Huge, beautiful homes are a great asset to those who own and live in them, but when tough times hit they are hard to maintain. Although many luxury home owners held on through the housing crisis and kept their mortgages afloat, now an increasing number of luxury homes are going into foreclosure at an increasingly rapid rate. Although overall U.S. foreclosure activity is down 23 percent year-over-year, foreclosure activity on homes $5 million and up is up 61 percent year-over-year, reported RealtyTrac this month.
Of course, this dramatic jump in foreclosure activity affects a far smaller volume of homes than the overall declining number. There are about 200 homes in the U.S. worth more than $5 million that are in foreclosure, compared to 1.2 million total properties presently somewhere in the foreclosure system. However, noted RealtyTrac, “each of these high-value homes represents a much bigger potential loss for the foreclosing lender compared to a median-priced home.” Analysts say that early numbers indicating that these homes were not in foreclosure were likely misleading since lenders probably opted not to begin the foreclosure process on high-dollar homes until they were relatively certain that they could “weather these big-ticket losses.” Laffey Fine Home International CEO Emmett Laffey explained: “Any foreclosure properties in this type of ultra-luxury market usually get purchased very quickly since there is one thing all super-rich buyers want – an outstanding deal on a real estate transaction.” Laffey noted that in today’s market, an ultra-high-end foreclosure usually “comes with several million more dollars of built-in value.”

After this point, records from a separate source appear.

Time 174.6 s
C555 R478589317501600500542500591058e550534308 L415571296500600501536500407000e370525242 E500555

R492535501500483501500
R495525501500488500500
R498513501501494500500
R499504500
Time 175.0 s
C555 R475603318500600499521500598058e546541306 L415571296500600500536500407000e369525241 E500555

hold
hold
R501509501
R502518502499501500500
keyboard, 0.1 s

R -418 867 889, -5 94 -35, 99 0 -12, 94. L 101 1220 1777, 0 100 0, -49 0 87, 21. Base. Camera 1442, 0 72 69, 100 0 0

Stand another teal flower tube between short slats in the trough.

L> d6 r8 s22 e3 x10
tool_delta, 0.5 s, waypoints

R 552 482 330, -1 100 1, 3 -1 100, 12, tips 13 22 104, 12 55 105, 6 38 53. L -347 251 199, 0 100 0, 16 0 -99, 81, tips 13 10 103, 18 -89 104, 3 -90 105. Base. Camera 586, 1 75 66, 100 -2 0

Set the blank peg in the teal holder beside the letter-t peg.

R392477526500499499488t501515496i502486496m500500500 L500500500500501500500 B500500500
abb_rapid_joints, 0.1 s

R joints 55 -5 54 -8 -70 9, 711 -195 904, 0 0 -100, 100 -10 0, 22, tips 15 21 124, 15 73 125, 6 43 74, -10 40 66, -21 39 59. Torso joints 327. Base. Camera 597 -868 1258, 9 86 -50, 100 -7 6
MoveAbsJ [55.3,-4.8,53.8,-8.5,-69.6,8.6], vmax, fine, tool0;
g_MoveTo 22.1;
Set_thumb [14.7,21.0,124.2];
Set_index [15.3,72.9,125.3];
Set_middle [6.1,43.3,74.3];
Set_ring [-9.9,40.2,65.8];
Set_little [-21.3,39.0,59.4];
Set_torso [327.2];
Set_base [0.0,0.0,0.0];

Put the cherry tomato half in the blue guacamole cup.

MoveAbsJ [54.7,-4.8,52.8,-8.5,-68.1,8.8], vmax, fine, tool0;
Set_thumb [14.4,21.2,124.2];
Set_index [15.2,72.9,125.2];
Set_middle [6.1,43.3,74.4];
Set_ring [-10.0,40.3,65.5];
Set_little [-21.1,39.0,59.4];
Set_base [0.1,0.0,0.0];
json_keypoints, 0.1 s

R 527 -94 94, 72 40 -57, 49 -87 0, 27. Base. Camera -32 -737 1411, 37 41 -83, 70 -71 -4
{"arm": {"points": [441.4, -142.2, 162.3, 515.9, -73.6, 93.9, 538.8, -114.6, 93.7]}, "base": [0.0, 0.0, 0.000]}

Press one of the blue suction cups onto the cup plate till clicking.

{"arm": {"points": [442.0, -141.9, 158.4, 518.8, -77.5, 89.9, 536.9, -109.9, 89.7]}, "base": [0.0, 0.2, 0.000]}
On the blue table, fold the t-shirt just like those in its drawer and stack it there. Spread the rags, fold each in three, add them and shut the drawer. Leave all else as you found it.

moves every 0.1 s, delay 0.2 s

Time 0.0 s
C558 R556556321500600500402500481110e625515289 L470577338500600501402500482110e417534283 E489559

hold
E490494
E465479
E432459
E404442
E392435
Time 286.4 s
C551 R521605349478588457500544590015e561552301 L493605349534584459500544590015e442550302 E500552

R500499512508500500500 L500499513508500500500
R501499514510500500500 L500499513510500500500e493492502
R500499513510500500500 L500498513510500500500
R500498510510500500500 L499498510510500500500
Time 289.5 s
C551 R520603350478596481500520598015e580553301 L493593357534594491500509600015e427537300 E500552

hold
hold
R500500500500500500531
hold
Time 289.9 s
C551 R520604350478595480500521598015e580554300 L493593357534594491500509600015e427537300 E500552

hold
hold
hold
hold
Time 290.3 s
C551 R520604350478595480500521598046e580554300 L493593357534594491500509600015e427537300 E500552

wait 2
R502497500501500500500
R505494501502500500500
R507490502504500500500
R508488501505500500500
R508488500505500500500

California and Florida alone account for more than 60 percent of all high-end foreclosure activity so far in 2013. Many analysts speculate that a large number of these homeowners in foreclosure have entered this position deliberately as part of a strategic plan to exit a property no longer worth what is owed on it. While this may be troubling to lenders, their willingness to begin the foreclosure process actually is a good sign for the housing market since it likely indicates that they believe they will be able to recoup their losses on these luxury homes. About a year ago, HousingPredictor published the results of a poll that indicated nearly half of all homeowners would consider walking away from their mortgages if real estate prices continued to slide downward. With high-end home values taking such a beating in many states, it could be the case that these homeowners either have let their mortgages go too long to catch them up or simply do not have the confidence that the banks have that the homes will sell for adequate profit. “Back in 2008, people were very emotion, very scared, in disbelief of denial,” said one analyst, adding that “now they are simply fed up” and may feel “very relieved” after making the decision to default. These sentiments are likely magnified in high-end homes in many cases because of the huge monthly payment commitments and an even higher likelihood that the homeowner considered the home an investment as well as a place to live.
Does this trend in high-end foreclosures surprise you? Have you walked away from any of your loans?